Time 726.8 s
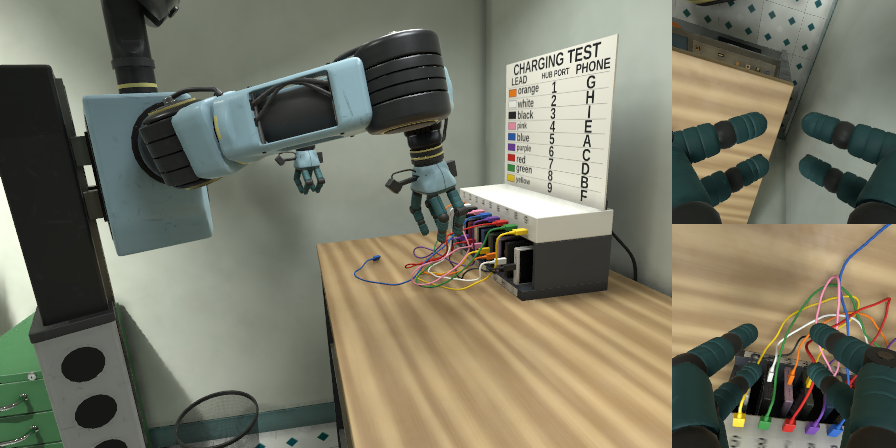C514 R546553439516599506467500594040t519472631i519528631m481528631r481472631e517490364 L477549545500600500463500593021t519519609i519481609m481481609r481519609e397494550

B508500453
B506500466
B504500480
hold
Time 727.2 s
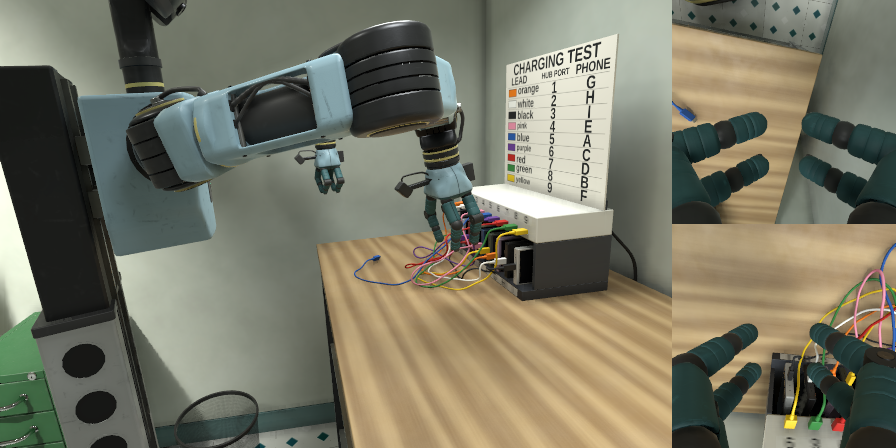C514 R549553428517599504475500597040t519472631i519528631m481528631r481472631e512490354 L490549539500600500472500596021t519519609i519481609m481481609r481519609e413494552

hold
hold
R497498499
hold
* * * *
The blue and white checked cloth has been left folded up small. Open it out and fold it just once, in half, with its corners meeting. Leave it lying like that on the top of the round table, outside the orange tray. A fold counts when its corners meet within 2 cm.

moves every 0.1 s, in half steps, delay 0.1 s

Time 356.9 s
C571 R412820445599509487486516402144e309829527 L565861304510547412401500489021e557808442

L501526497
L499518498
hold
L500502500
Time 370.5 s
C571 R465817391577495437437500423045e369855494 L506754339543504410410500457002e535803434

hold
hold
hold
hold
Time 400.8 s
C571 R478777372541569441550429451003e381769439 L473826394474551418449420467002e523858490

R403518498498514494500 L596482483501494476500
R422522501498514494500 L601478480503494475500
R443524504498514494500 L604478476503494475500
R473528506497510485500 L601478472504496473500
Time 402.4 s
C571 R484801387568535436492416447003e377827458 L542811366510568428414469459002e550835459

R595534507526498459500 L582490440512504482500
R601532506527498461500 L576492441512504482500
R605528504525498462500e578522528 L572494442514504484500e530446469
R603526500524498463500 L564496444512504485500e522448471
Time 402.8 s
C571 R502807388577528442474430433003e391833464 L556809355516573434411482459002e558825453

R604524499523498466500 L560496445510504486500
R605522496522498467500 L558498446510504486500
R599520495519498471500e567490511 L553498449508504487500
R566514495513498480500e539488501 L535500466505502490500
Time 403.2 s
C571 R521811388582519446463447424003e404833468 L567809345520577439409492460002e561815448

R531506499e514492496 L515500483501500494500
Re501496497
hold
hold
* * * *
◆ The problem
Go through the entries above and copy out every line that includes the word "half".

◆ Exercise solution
The blue and white checked cloth has been left folded up small. Open it out and fold it just once, in half, with its corners meeting. Leave it lying like that on the top of the round table, outside the orange tray. A fold counts when its corners meet within 2 cm.
moves every 0.1 s, in half steps, delay 0.1 s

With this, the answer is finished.